We will aggressively and strategically continue to acquire products as well as companies that have advanced technologies. We will also consider forming strategic alliances with such companies and implementing joint research with external institutions to expand our product portfolio and enhance our technical capacity.
In the neurology area, we aim to develop new drugs for the treatment of neurodegenerative diseases such as Alzheimer's disease, and make steady progress on research of other diseases in the central nervous system area that include epilepsy and neuropathic pain. For Alzheimer's disease, in particular, we will expedite research and development with multiple approaches that include the development of low-molecular chemical compounds, immunotherapy with antibody drugs or vaccines, and causative gene research to seek a causal therapy for the disease.
Through multiple approaches, we are striving for the development of a wide variety of anti-cancer drugs, including low molecular compounds that hinder proliferation of cancer cells or inhibit angiogenesis, antibody drugs, and therapeutic DNA vaccines. In addition, we are expanding our portfolio in supportive care medication for patients with cancer. We will expedite proactively the research and development in the oncology area.

The Company has defined its R&D activities as “Product Creation” and is shifting to a new organization to promote product creation.
The new system consists of the Production Creation Units (PCUs), the Core Function Units (CFUs), and the CEO office.
The PCUs, which comprise six units, such as oncology, neurology, etc., take full responsibility for conducting the series of processes ranging from discovery of innovative drug candidates through NDA filing and obtaining approval. The CFUs, which also comprise six units, such as CMC, DMPK/TOX, etc., take full responsibility for obtaining or maintaining world-class functional capabilities in the core functions of preclinical and clinical operations, technology, and regulatory affairs as well as promoting new drug development as an equal partner to the PCUs. A total of 13 units, including the KAN Research Institute (Hyogo Prefecture), which specializes in life science research that is fundamental for drug discovery as well as in antibody research, make up the framework for interactive and collaborative work to create new products. The CEO office is responsible for Product Creation Structure, Corporate Portfolio Management, and milestone review.

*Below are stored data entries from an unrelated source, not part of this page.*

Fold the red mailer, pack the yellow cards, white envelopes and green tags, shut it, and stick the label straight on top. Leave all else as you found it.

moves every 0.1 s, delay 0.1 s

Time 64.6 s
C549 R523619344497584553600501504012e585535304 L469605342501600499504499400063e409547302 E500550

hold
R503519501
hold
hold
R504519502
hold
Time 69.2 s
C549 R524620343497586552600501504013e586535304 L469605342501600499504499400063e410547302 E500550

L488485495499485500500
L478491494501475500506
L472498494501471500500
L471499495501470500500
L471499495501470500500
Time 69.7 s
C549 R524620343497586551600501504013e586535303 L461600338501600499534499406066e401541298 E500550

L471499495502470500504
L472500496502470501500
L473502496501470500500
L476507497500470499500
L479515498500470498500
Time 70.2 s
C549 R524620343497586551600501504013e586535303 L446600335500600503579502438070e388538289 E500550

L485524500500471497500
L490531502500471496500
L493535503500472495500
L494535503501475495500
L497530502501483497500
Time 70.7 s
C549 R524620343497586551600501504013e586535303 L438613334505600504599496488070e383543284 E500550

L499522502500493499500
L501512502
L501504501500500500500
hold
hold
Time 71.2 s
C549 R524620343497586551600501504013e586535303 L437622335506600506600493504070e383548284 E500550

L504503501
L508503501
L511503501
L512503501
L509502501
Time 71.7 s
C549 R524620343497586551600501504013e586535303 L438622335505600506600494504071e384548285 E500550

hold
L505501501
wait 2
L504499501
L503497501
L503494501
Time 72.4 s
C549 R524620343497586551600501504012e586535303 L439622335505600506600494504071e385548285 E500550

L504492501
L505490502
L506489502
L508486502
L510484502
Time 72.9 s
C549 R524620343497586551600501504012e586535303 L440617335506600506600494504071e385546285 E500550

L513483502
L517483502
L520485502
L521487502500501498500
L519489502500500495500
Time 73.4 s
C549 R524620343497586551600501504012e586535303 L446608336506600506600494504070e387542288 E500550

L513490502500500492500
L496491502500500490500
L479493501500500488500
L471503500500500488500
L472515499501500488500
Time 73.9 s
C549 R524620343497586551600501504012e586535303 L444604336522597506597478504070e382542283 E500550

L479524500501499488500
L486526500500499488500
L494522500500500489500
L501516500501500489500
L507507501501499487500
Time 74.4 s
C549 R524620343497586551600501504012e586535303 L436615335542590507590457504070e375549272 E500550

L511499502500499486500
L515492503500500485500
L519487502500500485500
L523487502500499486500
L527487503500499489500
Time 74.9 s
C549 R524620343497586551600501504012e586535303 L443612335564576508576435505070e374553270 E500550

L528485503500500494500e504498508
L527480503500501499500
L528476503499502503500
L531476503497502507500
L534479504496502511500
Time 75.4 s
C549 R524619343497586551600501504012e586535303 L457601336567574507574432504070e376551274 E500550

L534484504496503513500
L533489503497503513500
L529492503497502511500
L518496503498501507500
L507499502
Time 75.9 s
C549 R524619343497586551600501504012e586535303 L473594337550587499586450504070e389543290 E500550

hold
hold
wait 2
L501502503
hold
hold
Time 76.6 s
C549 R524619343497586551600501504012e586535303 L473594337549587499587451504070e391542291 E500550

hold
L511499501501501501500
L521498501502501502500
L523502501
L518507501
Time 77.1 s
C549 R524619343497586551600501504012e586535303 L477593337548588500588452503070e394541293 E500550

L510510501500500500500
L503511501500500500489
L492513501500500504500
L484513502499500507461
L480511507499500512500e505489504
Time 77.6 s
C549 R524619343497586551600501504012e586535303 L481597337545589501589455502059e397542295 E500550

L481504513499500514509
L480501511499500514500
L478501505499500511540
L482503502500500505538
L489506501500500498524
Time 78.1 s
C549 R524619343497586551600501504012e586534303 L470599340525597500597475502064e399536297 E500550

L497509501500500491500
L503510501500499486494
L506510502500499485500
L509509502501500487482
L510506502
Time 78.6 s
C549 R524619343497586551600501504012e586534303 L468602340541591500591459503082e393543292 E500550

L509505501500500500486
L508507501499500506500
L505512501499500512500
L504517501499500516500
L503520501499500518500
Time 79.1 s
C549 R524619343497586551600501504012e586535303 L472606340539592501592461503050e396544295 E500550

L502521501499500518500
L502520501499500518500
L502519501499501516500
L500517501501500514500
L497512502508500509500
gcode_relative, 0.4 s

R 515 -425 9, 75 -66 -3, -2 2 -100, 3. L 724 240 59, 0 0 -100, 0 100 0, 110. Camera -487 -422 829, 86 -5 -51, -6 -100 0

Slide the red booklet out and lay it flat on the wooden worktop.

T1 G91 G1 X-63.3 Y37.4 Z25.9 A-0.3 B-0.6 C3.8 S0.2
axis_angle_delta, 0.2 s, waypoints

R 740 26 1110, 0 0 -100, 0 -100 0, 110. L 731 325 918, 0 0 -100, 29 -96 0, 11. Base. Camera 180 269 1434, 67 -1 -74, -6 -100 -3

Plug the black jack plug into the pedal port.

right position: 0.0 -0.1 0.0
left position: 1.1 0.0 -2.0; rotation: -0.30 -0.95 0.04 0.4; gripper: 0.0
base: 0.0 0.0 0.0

With the new framework, the Company aspires to become more patient-oriented in product creation.
The objective of the Company is to understand the emotions and realities of patients as well as to improve the quality of life of patients for both apparent and latent problems by providing innovative treatments. To that end, the Company is building an organization with clear responsibilities in an autonomous environment that is specialized in each disease or technology to encourage a sense of ownership and motivate employees to increase their productivity and efficiency. Under the new framework, the Company aims for early creation of novel, innovative drugs for unmet medical needs or that improve the quality of life of patients.